I couldn't connect to anything in the US (I'm in the UK) which broke a large chunk of the internet mainly due to being unable to access Cloudfront.

mcspiff · on Aug 31, 2020

That’s surprising given CloudFront has a decent number of Points of Presence in London/Europe.

ngold · on Aug 31, 2020

Everything was going haywire for me except the amazon prime movie i was watching, and it was fine.

It was a head scratcher until this mornings news.

longtermdd · on Aug 31, 2020

Fastly was also down

EE84M3i · on Aug 31, 2020

Youtube and Akamai didn't seem to be.

tyfon · on Aug 31, 2020

Youtube and twitch (which I belive use akamai?) was down for me in Norway.

I think there were many routes going haywire and it was different depending on your location.

tambre · on Aug 31, 2020

Youtube is Google's own global CDN, Twitch is Fastly.

cbg0 · on Aug 31, 2020

Only the main twitch site seems to be using fastly, the streams are powered by AWS' infrastructure as far as I can tell, which would be expected, seeing as how Amazon owns Twitch.

tyfon · on Aug 31, 2020

Oddly enough the user interface worked somewhat, it was the streams themselves that failed to load for me (even with mpv+youtube-dl)

nik736 · on Aug 31, 2020

Twitch is not using Akamai.

kraftomatic · on Aug 31, 2020

ISPs often have Youtube and Akamai caches forward deployed to their networks, which would reduce the dependancy on big ISPs. Google also buys a lot of its own international links so it can pair directly with or close to ISPs, so big ISP issues don't affect their services as much.

RealStickman_ · on Aug 31, 2020

Youtube definitely had problems for me. (Through Mullvad VPN in Switzerland)

7demons · on Aug 31, 2020

That technician who pushed this rule... Man, what a story he will have to tell to his grandchild.

system2 · on Aug 31, 2020

I wish we could read an analysis from CenturyLink. Their status page doesn't have anything useful: https://status.ctl.io/

davio · on Aug 31, 2020

That's CenturyLink Cloud (formerly Tier 3) - doesn't really have anything to do with CTL/Level 3 backbone.

chkaloon · on Aug 31, 2020

BGP and its associated tools is beginning to look like a national, actually global, systemic risk.

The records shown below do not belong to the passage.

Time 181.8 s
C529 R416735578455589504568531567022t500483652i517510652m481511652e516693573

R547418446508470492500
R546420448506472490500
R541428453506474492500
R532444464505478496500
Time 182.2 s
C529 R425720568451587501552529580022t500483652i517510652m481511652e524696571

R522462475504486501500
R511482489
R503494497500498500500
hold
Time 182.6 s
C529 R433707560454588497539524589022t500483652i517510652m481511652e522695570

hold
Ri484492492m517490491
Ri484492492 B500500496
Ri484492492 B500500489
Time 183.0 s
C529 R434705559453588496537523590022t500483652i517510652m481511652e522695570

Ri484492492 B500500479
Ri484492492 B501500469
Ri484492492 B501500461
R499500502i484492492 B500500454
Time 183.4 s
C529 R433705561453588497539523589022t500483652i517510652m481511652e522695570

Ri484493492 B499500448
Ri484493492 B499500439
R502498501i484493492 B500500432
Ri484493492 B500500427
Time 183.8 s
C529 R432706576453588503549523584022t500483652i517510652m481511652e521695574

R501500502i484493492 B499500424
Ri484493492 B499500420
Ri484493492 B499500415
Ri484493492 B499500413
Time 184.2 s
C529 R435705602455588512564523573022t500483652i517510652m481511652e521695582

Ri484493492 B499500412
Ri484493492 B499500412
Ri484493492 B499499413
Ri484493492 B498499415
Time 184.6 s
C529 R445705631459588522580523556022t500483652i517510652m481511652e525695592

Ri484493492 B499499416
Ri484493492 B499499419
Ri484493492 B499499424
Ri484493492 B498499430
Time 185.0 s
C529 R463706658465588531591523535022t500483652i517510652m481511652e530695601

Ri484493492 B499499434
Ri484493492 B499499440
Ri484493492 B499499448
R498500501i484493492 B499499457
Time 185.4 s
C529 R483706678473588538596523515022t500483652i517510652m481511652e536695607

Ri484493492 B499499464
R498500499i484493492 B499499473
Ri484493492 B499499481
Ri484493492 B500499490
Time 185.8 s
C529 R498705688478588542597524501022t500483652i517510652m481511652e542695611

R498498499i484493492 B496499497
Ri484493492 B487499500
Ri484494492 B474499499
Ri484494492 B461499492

_-___________-_ · on Aug 31, 2020

Typo in title

danfritz · on Aug 31, 2020

Fixed!

chrismorgan · on Aug 31, 2020

I still see “Cloudlfare”.

malwarebytess · on Aug 31, 2020

Bit off topic. Does anyone know the reason why Centurylink doesn't operate in California?

mxmasster · on Aug 31, 2020

CenturyLink “residential” is limited to territories where they are the ILEC.

CenturyLink “business” is everywhere in CA and a large provider.